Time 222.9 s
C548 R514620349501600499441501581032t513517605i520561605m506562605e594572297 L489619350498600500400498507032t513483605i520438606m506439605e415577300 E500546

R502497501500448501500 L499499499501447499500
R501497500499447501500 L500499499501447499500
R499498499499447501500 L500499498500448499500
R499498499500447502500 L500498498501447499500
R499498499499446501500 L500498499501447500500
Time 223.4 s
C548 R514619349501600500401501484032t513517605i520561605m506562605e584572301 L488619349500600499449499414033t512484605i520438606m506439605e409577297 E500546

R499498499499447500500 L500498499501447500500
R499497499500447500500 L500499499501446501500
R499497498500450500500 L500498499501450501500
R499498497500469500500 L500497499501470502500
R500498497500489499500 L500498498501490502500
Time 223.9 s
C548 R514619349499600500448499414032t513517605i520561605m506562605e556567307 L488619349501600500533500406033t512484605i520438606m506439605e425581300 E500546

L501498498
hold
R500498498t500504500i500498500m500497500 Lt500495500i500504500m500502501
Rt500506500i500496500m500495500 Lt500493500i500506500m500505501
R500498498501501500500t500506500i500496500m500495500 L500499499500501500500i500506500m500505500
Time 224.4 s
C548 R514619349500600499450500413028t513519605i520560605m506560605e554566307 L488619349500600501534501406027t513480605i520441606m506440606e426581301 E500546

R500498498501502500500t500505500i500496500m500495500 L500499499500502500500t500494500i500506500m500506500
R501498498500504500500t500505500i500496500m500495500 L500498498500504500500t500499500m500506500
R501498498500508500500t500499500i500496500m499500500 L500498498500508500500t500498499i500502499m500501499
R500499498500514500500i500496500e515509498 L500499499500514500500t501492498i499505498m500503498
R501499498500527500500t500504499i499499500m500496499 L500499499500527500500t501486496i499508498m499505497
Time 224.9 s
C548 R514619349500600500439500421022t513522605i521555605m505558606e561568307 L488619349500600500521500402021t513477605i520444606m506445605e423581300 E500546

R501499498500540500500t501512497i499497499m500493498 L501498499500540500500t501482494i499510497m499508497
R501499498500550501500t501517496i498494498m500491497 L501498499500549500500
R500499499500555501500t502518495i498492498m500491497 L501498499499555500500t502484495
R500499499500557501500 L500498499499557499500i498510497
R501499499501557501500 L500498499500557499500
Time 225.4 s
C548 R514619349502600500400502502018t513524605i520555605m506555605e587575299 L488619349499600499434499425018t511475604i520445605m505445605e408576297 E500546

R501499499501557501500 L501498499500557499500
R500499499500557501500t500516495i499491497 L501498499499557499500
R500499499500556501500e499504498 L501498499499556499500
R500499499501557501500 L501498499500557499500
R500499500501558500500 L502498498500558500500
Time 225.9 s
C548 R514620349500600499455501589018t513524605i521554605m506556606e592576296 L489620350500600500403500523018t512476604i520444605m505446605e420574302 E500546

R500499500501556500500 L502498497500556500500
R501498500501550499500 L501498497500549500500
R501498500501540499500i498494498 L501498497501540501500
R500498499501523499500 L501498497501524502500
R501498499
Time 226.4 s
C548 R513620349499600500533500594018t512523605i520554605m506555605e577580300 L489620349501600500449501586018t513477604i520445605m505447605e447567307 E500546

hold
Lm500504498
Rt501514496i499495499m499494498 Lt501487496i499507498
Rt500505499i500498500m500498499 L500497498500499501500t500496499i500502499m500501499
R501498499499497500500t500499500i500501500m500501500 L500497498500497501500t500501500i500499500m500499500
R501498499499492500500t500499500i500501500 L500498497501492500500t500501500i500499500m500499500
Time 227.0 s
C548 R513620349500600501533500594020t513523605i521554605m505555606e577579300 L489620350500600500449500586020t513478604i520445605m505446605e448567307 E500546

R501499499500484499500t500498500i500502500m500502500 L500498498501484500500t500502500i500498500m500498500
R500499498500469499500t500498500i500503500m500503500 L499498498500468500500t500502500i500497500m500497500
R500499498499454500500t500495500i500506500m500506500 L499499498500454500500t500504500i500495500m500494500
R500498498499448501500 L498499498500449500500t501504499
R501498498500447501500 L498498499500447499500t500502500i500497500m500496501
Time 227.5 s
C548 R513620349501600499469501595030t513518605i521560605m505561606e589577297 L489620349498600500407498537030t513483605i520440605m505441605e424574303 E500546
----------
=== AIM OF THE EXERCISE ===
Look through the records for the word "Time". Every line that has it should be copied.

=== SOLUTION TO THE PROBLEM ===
Time 222.9 s
Time 223.4 s
Time 223.9 s
Time 224.4 s
Time 224.9 s
Time 225.4 s
Time 225.9 s
Time 226.4 s
Time 227.0 s
Time 227.5 s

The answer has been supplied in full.